Sensorimotor cortex ablation prevents H-reflex up-conditioning and causes a paradoxical response to down-conditioning in rats.

Operant conditioning of the H-reflex, a simple model for skill acquisition, requires the corticospinal tract (CST) and does not require other major descending pathways. To further explore its mechanisms, we assessed the effects of ablating contralateral sensorimotor cortex (cSMC). In 22 Sprague-Dawley rats, the hindlimb area of left cSMC was ablated. EMG electrodes were implanted in the right soleus muscle and a stimulating cuff was placed around the right posterior tibial nerve. When EMG remained in a specified range, nerve stimulation just above the M response threshold elicited the H-reflex. In control mode, no reward occurred. In conditioning mode, reward occurred if H-reflex size was above (HRup mode) or below (HRdown mode) a criterion value. After exposure to the control mode for > or = 10 days, each rat was exposed for another 50 days to the control mode, the HRup mode, or the HRdown mode. In control and HRup rats, final H-reflex size was not significantly different from initial H-reflex size.

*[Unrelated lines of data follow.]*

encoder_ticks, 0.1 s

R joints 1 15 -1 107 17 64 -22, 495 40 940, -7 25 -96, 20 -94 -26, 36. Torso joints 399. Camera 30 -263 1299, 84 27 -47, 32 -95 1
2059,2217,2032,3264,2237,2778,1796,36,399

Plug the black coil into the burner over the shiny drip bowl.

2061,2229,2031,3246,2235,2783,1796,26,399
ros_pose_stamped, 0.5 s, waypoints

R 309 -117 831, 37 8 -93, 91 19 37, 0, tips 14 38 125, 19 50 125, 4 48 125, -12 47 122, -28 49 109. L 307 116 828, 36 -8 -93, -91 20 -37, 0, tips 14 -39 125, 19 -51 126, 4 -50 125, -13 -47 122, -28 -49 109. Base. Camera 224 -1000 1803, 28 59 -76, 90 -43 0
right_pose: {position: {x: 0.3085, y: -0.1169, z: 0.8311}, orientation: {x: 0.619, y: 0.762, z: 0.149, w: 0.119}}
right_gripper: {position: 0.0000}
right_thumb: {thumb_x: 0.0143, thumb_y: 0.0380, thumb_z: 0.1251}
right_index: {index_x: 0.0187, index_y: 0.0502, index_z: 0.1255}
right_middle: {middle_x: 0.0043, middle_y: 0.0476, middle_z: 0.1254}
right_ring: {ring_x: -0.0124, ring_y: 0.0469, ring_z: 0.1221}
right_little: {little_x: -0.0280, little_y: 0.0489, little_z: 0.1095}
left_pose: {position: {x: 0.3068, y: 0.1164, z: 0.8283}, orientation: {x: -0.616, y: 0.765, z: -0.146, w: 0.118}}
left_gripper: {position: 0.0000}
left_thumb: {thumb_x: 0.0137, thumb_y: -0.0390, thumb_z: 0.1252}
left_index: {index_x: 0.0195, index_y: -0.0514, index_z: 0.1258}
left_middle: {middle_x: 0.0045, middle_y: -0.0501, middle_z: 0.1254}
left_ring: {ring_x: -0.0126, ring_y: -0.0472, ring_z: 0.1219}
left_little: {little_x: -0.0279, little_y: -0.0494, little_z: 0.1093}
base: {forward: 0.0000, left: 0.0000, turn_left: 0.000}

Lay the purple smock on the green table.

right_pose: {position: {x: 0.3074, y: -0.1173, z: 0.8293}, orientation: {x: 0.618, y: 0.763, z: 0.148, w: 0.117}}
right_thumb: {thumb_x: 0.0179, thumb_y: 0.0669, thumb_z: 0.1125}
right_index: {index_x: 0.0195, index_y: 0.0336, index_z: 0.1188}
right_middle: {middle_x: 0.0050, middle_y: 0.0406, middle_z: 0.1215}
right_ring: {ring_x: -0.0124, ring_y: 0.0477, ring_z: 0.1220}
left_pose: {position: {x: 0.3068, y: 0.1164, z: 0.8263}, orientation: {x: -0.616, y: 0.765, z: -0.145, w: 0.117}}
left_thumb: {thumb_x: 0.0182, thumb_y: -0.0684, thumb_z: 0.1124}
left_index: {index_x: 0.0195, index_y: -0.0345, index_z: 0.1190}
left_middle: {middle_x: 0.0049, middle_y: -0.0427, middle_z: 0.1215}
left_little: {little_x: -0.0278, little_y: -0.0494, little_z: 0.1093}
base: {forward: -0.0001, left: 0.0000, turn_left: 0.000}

In contrast, in HRdown rats, final H-reflex size was significantly increased to an average of 136% of initial size. Thus like recent CST transection, cSMC ablation greatly impaired up-conditioning. However, unlike recent CST transection, cSMC produced a paradoxical response to down-conditioning: the H-reflex actually increased. These results confirm the critical role of cSMC in H-reflex conditioning and suggest that this role extends beyond producing essential CST activity. Its interactions with ipsilateral SMC or other areas contribute to the complex pattern of spinal and supraspinal plasticity that underlies H-reflex conditioning.